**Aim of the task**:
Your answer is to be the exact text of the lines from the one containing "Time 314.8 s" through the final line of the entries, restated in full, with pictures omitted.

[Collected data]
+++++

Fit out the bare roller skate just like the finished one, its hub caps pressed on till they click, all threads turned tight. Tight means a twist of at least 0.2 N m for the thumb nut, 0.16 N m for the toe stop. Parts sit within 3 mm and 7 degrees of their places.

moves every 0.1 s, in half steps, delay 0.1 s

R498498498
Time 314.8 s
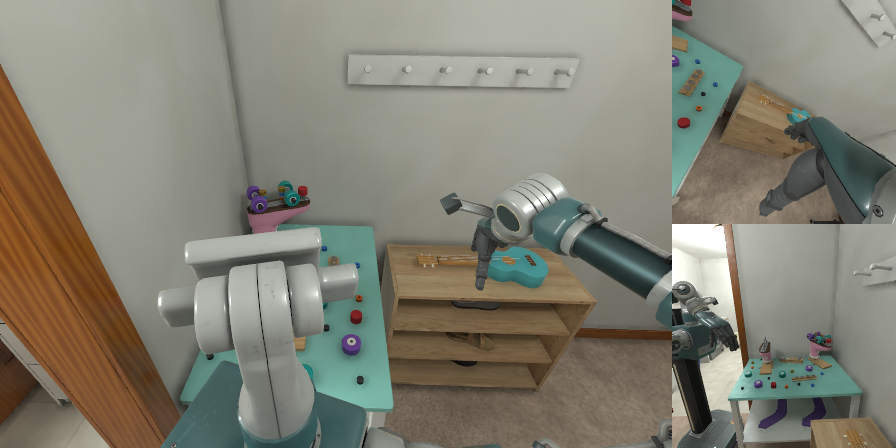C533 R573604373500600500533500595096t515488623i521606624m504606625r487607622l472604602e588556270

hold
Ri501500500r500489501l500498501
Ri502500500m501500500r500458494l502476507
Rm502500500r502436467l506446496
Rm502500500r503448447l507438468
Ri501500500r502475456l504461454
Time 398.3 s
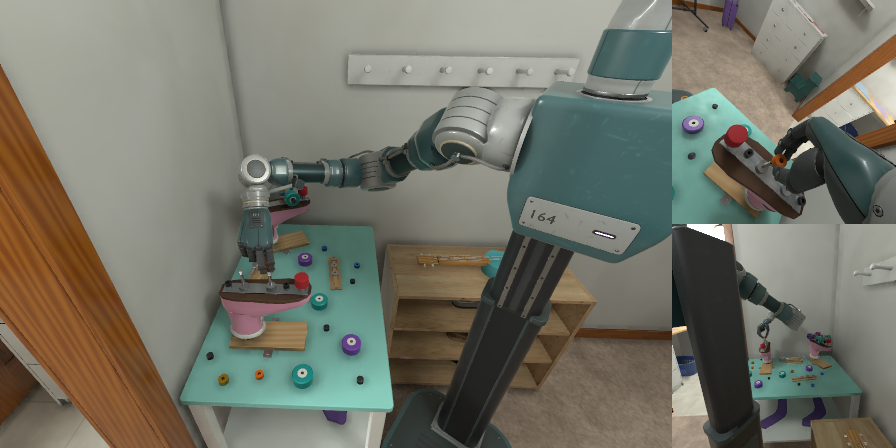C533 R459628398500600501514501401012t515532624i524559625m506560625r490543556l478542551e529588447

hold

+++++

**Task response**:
Time 314.8 s
C533 R573604373500600500533500595096t515488623i521606624m504606625r487607622l472604602e588556270

hold
Ri501500500r500489501l500498501
Ri502500500m501500500r500458494l502476507
Rm502500500r502436467l506446496
Rm502500500r503448447l507438468
Ri501500500r502475456l504461454
Time 398.3 s
C533 R459628398500600501514501401012t515532624i524559625m506560625r490543556l478542551e529588447

hold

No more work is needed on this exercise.